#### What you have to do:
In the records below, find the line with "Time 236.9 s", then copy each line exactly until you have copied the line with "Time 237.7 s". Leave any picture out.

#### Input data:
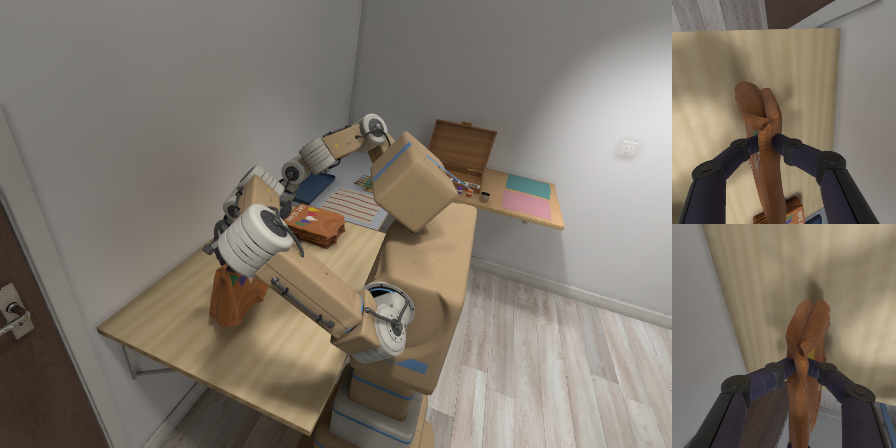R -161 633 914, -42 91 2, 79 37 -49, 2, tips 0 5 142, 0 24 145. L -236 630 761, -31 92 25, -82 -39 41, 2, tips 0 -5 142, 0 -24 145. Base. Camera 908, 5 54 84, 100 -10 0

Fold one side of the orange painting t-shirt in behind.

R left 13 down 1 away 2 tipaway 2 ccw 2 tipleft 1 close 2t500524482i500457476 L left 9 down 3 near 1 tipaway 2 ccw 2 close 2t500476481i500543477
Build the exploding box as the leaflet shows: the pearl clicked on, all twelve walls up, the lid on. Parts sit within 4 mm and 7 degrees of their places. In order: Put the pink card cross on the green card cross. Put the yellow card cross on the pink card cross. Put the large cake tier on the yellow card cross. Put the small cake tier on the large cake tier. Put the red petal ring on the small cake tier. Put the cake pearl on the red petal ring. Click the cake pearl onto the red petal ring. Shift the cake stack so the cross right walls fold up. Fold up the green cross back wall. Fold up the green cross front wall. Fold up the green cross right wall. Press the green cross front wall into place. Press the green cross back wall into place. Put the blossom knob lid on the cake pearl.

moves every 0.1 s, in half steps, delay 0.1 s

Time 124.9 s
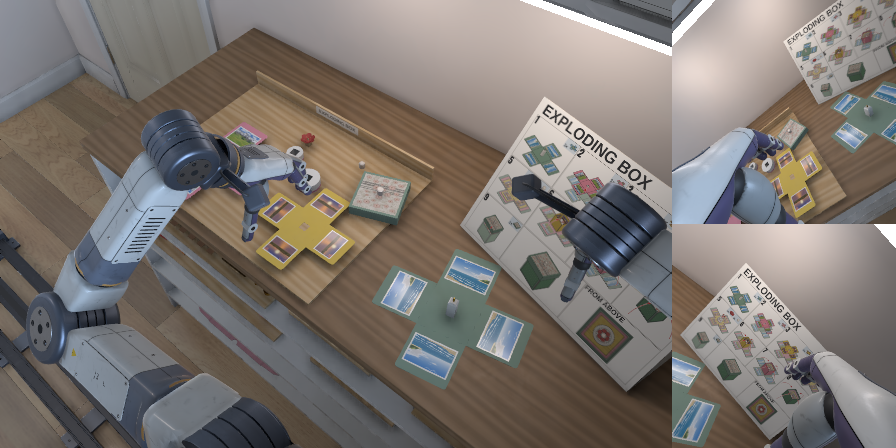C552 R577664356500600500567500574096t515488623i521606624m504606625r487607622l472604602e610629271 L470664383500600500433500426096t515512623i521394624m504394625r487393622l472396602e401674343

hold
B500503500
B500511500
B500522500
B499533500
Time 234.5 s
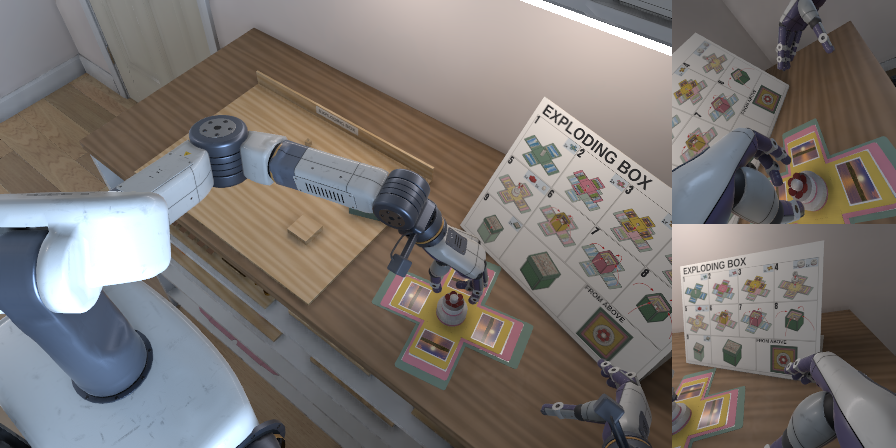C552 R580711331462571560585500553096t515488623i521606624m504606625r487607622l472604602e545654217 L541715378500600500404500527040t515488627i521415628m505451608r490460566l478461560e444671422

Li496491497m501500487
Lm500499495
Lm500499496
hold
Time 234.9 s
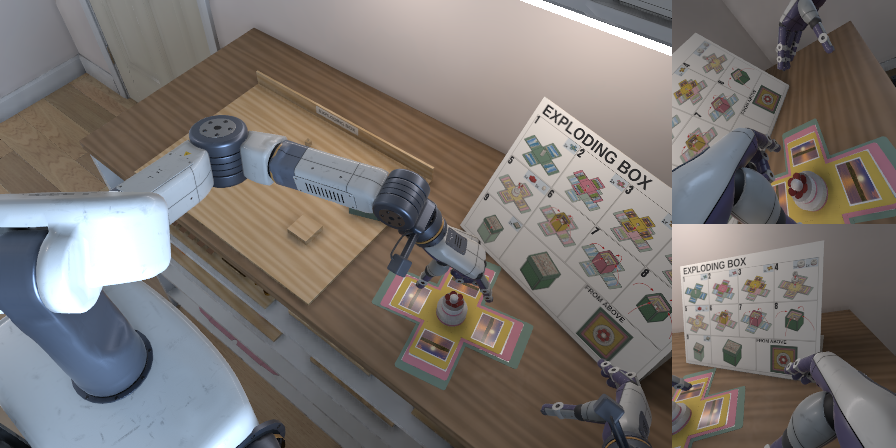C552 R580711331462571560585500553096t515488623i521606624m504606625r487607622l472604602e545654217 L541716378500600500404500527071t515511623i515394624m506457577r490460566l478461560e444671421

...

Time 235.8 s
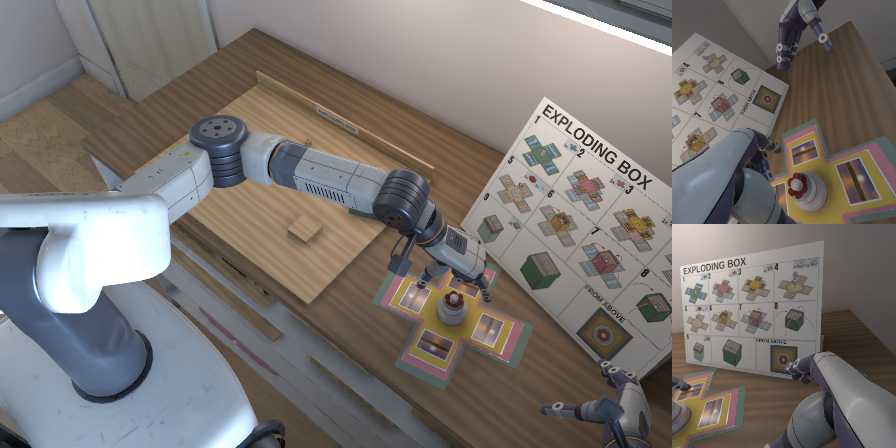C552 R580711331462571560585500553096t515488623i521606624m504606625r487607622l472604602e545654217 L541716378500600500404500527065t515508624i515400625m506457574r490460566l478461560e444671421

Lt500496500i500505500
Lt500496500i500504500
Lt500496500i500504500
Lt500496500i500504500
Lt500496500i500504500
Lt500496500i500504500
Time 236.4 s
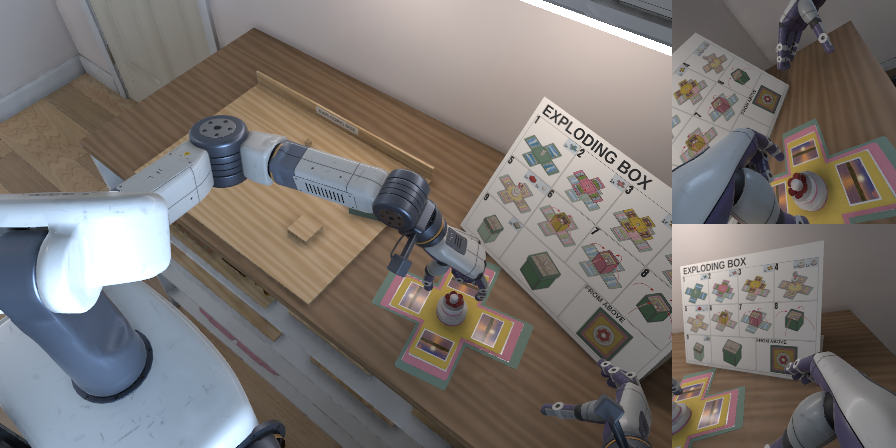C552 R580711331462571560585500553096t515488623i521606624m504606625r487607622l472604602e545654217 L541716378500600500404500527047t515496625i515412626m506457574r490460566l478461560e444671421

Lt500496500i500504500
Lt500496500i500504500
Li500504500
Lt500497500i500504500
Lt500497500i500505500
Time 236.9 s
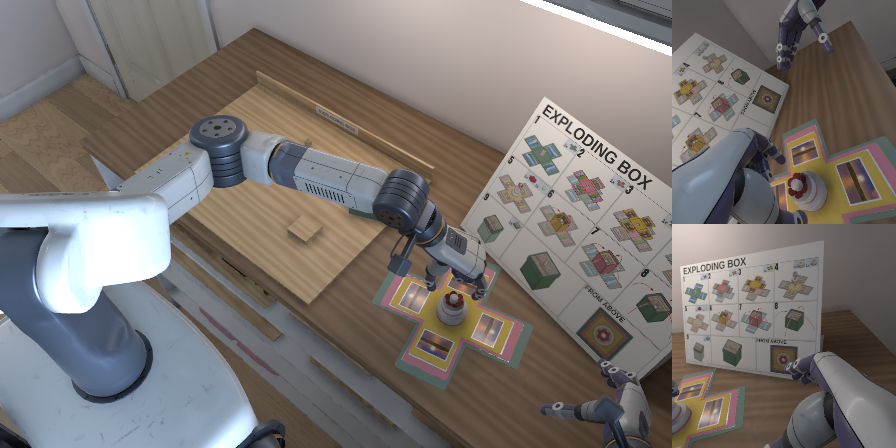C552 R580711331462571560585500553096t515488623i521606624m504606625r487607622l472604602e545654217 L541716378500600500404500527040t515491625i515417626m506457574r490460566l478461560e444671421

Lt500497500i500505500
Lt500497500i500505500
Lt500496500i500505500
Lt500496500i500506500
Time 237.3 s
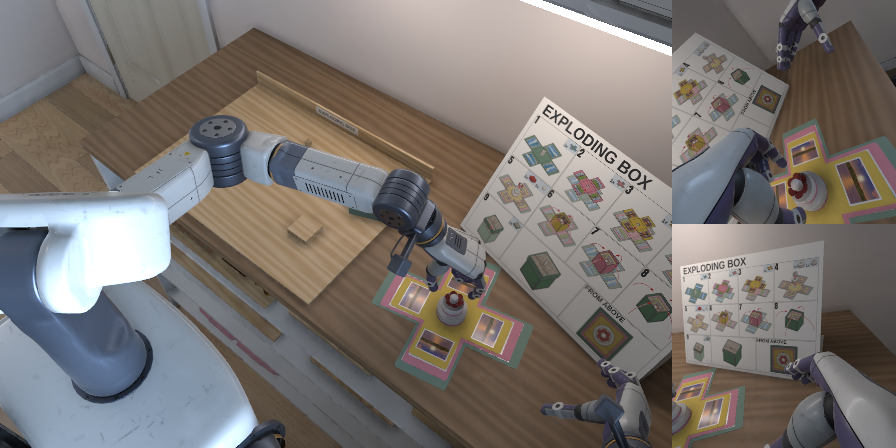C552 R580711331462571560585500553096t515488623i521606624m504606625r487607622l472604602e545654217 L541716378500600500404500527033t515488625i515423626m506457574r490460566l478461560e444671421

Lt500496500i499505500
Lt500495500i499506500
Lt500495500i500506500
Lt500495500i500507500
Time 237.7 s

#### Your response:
Time 236.9 s
C552 R580711331462571560585500553096t515488623i521606624m504606625r487607622l472604602e545654217 L541716378500600500404500527040t515491625i515417626m506457574r490460566l478461560e444671421

Lt500497500i500505500
Lt500497500i500505500
Lt500496500i500505500
Lt500496500i500506500
Time 237.3 s
C552 R580711331462571560585500553096t515488623i521606624m504606625r487607622l472604602e545654217 L541716378500600500404500527033t515488625i515423626m506457574r490460566l478461560e444671421

Lt500496500i499505500
Lt500495500i499506500
Lt500495500i500506500
Lt500495500i500507500
Time 237.7 s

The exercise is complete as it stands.